Rigoberto, por su parte, desapareció como solía hacerlo, esperando que el tiempo hiciera su trabajo, confiando en que Nadia eventualmente volvería, como siempre lo había hecho. Pero esta vez no fue así, porque Nadia ya no estaba en el mismo lugar emocional, ya no estaba esperando, ya no estaba dudando. Se mantuvo firme, incluso en los momentos en los que los recuerdos buenos intentaban abrirse paso, porque sabía que si se dejaba llevar por ellos, todo volvería a repetirse. Y aun así, había algo que no lograba soltar del todo, no era la relación, no eran las promesas, no eran siquiera los momentos felices en sí, era ese martes, ese último abrazo que en su momento no tuvo nada de especial pero que con el tiempo se había convertido en un recuerdo imposible de ignorar. Porque hay despedidas que no duelen cuando suceden, que pasan desapercibidas entre la rutina, pero que después, cuando entendemos que fueron las últimas, se llenan de un peso distinto, de una nostalgia que no se puede cambiar.
Nadia entendió entonces que no todos los finales llegan con señales claras, que a veces el cierre de una historia no se siente como un final en el momento, sino como algo que se revela después, cuando ya no hay forma de volver atrás. Que hay abrazos que no se sienten diferentes cuando los das, pero que se vuelven eternos cuando sabes que no habrá otro igual, que hay despedidas que creemos temporales y terminan siendo definitivas. Y quizá lo más difícil no es aceptar que una relación terminó, sino aceptar que no supimos que estábamos viviendo la última vez, que no hubo oportunidad de hacerlo distinto, de detenernos un segundo más, de abrazar con más conciencia, de decir algo más, porque simplemente no lo sabíamos.
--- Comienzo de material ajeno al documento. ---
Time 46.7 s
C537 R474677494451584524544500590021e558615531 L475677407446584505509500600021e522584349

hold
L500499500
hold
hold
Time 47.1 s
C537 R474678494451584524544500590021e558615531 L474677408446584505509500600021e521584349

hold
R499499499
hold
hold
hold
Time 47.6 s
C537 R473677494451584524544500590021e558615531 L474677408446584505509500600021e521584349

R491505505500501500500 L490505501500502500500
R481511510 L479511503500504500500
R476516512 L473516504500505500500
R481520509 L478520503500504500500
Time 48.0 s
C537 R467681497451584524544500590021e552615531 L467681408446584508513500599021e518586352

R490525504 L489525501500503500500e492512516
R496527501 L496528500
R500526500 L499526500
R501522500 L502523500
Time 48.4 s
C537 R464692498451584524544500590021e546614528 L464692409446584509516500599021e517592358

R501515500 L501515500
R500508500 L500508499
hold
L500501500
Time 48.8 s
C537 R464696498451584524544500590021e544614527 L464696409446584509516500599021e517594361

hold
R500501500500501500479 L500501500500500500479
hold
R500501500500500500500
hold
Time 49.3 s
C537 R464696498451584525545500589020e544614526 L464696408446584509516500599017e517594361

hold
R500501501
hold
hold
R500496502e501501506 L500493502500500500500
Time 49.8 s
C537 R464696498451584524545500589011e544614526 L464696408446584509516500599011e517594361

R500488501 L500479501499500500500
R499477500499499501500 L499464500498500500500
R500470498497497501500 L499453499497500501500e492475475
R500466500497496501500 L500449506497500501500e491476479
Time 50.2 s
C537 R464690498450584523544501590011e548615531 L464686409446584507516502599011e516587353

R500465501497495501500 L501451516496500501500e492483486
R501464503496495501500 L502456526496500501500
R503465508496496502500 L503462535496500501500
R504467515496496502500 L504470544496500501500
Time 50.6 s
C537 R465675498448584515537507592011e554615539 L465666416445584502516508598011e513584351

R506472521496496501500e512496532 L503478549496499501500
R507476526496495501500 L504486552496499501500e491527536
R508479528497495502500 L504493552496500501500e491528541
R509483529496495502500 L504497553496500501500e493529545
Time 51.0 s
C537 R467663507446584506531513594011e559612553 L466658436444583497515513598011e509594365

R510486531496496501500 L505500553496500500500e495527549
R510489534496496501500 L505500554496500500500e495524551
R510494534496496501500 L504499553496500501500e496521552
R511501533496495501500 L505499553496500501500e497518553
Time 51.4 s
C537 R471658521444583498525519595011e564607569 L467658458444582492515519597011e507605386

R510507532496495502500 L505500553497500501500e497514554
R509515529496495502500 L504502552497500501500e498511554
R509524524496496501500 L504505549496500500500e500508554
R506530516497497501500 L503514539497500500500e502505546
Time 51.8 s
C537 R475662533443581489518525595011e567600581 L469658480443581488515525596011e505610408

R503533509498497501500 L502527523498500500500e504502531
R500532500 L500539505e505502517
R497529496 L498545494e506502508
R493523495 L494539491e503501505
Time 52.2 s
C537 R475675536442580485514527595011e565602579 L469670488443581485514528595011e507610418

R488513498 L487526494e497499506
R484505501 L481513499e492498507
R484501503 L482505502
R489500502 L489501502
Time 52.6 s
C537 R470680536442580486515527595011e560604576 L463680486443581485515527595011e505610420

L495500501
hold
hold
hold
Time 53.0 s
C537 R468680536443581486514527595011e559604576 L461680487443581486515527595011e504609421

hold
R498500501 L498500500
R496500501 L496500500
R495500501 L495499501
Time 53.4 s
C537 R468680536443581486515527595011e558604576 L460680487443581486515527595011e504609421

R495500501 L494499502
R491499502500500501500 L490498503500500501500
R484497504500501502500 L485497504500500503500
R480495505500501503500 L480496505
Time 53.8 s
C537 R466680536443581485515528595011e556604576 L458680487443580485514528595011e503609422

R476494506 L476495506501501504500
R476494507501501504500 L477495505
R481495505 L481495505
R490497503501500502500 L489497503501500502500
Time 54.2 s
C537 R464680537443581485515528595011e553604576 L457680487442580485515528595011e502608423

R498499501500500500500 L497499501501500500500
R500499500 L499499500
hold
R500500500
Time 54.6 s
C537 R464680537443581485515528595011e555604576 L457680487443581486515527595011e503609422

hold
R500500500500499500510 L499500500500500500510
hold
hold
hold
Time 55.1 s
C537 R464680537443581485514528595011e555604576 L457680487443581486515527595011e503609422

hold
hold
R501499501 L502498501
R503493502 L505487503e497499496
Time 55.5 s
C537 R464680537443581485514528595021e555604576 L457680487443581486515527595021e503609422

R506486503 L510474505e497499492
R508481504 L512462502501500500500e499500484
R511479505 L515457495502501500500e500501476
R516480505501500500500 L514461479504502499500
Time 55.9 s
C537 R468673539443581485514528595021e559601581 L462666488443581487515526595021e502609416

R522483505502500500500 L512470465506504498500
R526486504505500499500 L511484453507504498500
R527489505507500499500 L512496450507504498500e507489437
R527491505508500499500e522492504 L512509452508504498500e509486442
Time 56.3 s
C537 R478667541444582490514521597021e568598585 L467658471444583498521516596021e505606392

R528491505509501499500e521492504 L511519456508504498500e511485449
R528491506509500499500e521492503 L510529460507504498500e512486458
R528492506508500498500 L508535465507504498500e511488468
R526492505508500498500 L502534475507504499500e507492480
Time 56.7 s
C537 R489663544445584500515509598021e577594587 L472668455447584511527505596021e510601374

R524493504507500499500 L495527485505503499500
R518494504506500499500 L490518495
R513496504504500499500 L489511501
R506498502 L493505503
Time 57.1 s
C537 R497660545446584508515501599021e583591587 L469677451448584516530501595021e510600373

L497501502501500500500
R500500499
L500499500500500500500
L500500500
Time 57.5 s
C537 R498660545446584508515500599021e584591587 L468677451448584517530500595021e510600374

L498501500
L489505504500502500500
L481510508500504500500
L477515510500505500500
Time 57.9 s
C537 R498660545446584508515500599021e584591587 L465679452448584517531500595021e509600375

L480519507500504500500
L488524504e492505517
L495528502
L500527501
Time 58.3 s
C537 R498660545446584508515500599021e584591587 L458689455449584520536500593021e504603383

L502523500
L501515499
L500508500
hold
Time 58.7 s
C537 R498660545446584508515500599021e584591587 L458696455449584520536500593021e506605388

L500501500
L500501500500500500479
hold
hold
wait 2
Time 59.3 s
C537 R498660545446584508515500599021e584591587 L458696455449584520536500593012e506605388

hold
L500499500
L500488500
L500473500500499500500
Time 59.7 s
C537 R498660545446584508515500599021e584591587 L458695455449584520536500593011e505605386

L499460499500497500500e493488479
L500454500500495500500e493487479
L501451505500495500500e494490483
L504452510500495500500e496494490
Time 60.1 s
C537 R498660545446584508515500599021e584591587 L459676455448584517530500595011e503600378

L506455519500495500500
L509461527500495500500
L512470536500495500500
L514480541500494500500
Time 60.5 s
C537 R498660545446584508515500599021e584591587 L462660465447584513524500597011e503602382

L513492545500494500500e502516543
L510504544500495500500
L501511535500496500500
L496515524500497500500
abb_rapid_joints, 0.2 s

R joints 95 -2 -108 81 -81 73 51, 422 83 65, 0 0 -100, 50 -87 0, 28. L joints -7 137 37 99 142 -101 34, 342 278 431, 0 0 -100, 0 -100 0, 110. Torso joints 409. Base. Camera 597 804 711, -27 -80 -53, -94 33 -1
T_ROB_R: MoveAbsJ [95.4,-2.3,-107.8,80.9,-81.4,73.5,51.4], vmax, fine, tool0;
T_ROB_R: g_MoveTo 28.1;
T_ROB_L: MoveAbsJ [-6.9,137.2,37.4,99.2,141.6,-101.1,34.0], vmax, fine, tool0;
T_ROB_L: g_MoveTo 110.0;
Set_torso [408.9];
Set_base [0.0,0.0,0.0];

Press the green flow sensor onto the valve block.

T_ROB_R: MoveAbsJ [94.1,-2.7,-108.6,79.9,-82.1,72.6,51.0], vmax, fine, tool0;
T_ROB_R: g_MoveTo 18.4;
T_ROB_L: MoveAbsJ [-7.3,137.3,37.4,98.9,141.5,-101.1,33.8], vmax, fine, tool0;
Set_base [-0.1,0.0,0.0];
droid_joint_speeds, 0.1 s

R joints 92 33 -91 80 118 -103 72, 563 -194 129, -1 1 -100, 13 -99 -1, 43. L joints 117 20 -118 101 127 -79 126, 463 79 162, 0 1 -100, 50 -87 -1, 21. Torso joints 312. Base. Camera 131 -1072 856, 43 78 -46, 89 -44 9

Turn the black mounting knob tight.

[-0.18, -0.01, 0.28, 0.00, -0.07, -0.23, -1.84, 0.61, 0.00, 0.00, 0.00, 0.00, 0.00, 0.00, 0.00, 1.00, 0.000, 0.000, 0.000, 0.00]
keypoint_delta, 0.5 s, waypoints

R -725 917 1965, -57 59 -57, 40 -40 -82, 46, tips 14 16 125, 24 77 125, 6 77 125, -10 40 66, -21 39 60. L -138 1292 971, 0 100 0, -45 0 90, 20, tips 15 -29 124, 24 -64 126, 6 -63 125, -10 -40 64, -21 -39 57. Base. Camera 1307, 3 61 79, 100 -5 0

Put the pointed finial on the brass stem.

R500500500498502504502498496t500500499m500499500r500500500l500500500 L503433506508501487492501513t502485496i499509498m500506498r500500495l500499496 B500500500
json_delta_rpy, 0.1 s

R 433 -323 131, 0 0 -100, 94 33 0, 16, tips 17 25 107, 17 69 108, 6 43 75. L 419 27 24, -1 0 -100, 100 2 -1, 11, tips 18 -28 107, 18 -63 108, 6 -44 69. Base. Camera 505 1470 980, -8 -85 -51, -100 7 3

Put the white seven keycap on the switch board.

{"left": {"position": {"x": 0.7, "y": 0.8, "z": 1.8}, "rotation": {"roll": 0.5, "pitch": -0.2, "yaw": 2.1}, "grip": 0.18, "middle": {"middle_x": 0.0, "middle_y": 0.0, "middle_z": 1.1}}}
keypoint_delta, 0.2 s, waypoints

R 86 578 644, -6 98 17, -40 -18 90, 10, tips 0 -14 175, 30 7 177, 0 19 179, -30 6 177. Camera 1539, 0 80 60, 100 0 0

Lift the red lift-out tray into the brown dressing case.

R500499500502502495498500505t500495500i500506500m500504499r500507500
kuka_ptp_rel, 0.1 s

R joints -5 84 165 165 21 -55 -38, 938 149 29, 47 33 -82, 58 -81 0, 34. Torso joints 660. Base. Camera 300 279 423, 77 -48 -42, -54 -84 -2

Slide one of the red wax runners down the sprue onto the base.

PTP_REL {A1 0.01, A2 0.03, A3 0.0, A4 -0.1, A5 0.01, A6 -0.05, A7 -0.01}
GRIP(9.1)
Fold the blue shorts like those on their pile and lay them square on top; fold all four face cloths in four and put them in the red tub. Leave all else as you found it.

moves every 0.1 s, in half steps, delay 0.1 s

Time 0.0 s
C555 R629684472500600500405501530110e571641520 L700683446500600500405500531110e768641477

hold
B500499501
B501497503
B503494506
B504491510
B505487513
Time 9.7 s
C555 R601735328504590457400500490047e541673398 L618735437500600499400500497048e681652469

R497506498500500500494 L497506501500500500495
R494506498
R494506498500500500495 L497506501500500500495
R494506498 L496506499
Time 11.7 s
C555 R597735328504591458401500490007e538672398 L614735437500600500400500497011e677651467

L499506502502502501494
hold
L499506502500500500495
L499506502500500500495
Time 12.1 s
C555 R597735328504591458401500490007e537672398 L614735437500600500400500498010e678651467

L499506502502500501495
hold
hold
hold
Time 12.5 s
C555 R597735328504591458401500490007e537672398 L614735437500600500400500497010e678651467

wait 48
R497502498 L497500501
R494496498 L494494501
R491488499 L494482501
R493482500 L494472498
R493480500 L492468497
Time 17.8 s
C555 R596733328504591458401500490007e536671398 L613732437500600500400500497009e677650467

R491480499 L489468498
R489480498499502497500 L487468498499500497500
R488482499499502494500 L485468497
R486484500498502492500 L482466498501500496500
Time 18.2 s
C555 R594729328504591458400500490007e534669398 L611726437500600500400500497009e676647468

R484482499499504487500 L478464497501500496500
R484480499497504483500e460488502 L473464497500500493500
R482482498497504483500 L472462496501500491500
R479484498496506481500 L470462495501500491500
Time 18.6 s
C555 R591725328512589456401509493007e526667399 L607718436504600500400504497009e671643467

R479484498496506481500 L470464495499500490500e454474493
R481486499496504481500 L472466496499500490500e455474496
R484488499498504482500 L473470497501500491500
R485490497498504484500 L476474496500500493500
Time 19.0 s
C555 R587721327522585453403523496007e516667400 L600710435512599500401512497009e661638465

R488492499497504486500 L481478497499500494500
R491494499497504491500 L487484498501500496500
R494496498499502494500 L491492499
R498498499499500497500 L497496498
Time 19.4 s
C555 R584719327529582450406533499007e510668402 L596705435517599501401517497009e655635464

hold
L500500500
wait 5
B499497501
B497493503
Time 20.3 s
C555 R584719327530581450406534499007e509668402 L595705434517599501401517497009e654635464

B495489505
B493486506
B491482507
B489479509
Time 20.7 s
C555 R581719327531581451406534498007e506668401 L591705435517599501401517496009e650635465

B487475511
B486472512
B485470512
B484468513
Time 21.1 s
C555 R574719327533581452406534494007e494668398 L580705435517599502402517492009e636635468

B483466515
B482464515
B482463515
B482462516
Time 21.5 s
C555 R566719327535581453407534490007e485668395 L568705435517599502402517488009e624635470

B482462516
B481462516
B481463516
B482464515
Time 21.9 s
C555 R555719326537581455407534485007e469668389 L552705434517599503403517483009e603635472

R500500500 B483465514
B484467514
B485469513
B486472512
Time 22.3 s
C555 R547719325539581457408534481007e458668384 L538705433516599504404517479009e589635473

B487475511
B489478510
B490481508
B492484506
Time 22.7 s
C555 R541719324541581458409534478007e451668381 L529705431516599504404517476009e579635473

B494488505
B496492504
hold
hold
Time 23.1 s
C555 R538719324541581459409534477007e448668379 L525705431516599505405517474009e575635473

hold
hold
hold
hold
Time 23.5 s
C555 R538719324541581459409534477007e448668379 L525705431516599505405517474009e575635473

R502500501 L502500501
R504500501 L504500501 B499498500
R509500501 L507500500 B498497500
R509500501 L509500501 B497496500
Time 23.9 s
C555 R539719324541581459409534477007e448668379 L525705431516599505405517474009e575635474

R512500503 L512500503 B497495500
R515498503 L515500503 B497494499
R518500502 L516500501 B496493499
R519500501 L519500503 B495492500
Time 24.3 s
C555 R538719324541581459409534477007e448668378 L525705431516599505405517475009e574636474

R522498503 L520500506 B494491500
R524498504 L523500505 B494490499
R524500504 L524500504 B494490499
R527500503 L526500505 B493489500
Y es ahí donde todo cobra otro sentido, porque al final hay amores que no terminan en grandes momentos, sino en días comunes, en despedidas sencillas, en instantes que no parecían importantes hasta que dejaron de repetirse. Hay historias que no necesitan un cierre dramático para terminar, porque su final ocurre en lo cotidiano, en lo que parecía insignificante, en un martes cualquiera que no prometía nada, pero que sin darse cuenta lo cambió todo. Y tal vez la lección más profunda de todo esto no es aprender a soltar a alguien, sino aprender a vivir con la idea de que hubo un último momento que no supimos que era el último, y aun así fue suficiente para quedarse con nosotros para siempre.